Scientific classification
- Kingdom: Animalia
- Phylum: Chordata
- Class: Mammalia
- Order: Carnivora
- Family: Canidae
- Genus: Canis
- Species: C. lupus
- Subspecies: †C. l. bernardi
- Trinomial name: †Canis lupus bernardi Anderson, 1943
- Synonyms: Canis lupus banksianus (Anderson, 1943);

= Bernard's wolf =

Extinct subspecies of the gray wolf in the Canadian Arctic

Bernard's wolf (Canis lupus bernardi), also known as the Banks Island wolf or the Banks Island tundra wolf, is an extinct subspecies of the gray wolf that was limited to Banks and Victoria Island of the Arctic Archipelago.

==Taxonomy==
It is recognized as a subspecies of Canis lupus in the taxonomic authority Mammal Species of the World (2005).
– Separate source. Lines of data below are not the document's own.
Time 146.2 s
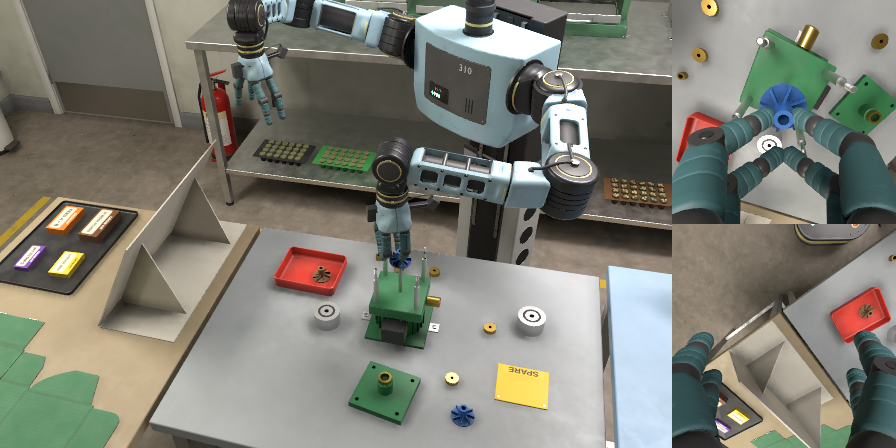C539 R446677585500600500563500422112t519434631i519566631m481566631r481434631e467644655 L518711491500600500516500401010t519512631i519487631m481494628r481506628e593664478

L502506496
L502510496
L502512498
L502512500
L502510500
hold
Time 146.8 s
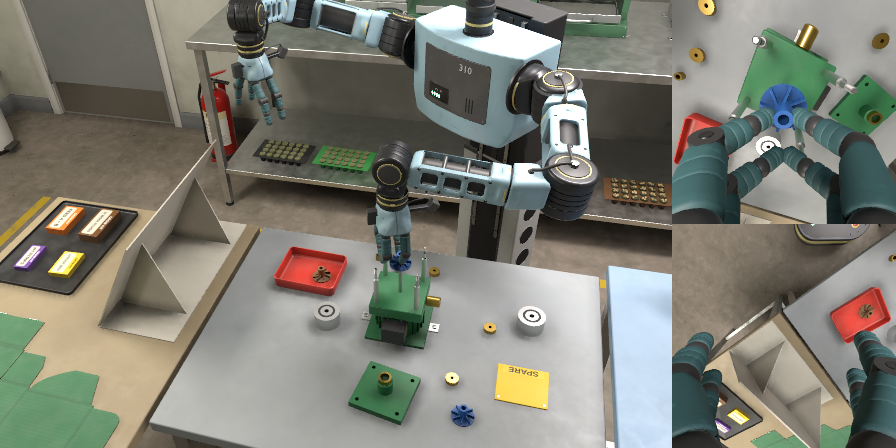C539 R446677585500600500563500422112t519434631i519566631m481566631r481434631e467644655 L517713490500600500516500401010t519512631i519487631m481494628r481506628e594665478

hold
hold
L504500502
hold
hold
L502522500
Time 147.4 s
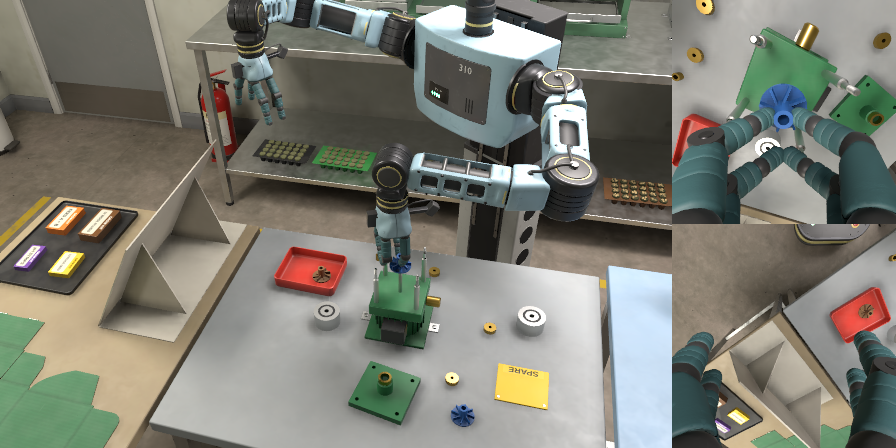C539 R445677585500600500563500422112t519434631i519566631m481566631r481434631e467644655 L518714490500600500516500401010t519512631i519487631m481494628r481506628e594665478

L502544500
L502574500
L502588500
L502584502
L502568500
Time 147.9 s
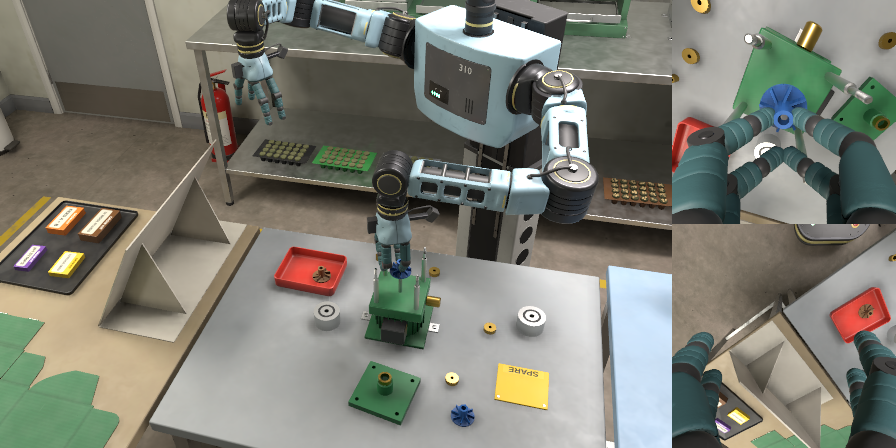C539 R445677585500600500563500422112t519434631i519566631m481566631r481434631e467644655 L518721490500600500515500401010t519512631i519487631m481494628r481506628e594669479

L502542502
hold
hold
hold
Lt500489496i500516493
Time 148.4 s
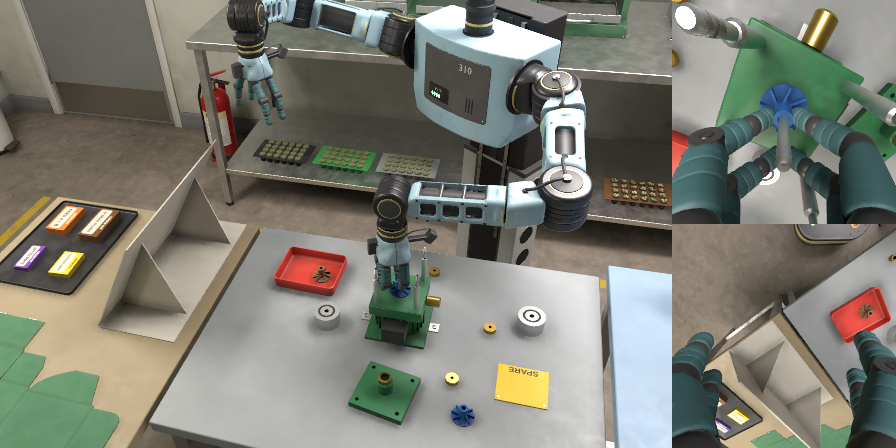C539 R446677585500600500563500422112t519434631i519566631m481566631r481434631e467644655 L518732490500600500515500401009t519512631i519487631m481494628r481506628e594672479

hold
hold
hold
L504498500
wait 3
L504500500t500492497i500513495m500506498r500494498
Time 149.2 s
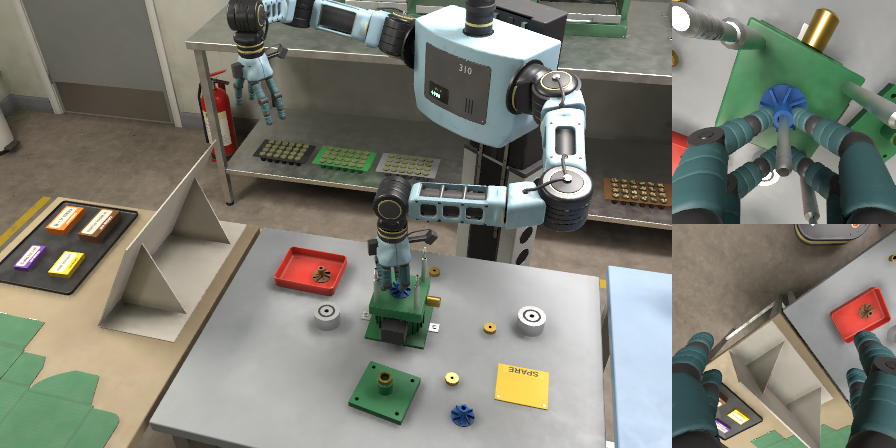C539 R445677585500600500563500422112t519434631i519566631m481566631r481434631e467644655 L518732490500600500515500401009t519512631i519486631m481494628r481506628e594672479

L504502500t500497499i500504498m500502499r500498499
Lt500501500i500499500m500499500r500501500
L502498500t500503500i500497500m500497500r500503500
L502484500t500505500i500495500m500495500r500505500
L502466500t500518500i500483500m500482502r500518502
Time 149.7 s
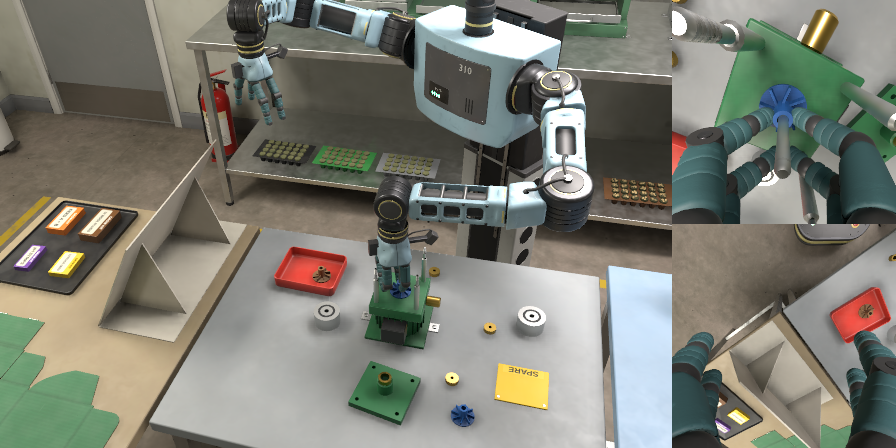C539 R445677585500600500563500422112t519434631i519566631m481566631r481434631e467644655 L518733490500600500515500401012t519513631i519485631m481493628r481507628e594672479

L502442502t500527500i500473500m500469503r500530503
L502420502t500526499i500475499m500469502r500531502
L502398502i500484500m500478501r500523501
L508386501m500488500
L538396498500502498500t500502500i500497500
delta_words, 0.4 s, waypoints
It was formally discovered, classified, and named after Peter Bernard, sailing master of the gas schooner Mary Sachs of the Canadian Arctic Expedition and collected four other specimens of Canis lupus bernardi, and Joseph F. Bernard, his nephew, who made voyages into the Arctic as master of the gas schooner Teddy Bear, after an adult male skin and skull was collected by them and brought to the National Museum of Canada. There were very few specimens of the subspecies that were recovered, around three or four in total.

==Description==
The wolf was described as "white with black-tipped hair along the ridge of the back". It is a large rangy wolf, with long narrow skull, slender rostrum and extremely large upper and lower carnassials.

== Extinction ==
A survey was conducted in March 1993 by the Department of Renewable Resources that was to catalog the wolf and caribou populations of the area. While a number of caribou were found and recorded, along with many other indigenous animal species, not a single wolf was found. The Victoria Island population is believed to have become extinct between 1918 and 1952, with one source proposing around 1920.